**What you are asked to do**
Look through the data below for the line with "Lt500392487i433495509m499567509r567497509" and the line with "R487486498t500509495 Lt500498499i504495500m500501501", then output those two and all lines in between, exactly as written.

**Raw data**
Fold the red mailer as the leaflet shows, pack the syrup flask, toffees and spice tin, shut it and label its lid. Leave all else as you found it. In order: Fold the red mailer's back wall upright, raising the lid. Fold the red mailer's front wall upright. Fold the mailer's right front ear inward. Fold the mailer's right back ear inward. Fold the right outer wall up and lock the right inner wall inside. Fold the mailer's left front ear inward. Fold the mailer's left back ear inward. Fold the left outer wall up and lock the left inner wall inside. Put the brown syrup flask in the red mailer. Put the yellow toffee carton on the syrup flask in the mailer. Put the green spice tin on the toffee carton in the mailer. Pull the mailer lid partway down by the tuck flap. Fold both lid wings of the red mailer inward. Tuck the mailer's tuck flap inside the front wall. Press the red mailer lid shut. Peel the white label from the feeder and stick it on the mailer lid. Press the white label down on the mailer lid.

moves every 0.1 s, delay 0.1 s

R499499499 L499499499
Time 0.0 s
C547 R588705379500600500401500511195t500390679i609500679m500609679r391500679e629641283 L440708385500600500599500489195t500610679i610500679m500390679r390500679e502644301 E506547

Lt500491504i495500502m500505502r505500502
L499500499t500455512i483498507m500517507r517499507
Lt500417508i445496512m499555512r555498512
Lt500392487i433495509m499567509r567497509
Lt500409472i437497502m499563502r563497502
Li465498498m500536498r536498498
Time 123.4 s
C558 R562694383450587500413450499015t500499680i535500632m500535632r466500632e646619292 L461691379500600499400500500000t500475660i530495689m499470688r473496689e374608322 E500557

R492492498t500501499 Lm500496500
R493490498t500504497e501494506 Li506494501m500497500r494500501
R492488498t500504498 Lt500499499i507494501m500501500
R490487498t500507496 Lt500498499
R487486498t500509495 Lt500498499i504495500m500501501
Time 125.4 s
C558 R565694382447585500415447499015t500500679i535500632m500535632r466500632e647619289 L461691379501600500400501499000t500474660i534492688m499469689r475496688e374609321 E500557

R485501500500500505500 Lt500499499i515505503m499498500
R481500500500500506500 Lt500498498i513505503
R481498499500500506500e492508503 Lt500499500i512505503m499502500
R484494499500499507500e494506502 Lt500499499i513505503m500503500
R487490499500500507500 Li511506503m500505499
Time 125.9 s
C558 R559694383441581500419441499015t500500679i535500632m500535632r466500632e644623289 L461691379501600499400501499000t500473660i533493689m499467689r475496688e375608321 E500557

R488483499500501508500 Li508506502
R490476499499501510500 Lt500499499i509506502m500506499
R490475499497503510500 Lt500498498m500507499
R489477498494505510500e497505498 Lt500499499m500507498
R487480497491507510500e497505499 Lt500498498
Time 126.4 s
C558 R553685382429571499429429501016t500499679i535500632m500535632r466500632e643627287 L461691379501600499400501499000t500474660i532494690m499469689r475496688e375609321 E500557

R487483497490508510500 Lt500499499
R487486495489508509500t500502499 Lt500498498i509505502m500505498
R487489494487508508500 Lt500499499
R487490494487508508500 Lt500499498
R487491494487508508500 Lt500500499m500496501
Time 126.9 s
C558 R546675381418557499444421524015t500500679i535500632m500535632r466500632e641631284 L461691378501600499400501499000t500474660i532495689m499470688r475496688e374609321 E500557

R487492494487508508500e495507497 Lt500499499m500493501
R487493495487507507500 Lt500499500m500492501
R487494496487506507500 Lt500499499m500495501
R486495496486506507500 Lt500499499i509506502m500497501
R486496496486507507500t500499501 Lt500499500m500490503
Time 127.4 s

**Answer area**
Lt500392487i433495509m499567509r567497509
Lt500409472i437497502m499563502r563497502
Li465498498m500536498r536498498
Time 123.4 s
C558 R562694383450587500413450499015t500499680i535500632m500535632r466500632e646619292 L461691379500600499400500500000t500475660i530495689m499470688r473496689e374608322 E500557

R492492498t500501499 Lm500496500
R493490498t500504497e501494506 Li506494501m500497500r494500501
R492488498t500504498 Lt500499499i507494501m500501500
R490487498t500507496 Lt500498499
R487486498t500509495 Lt500498499i504495500m500501501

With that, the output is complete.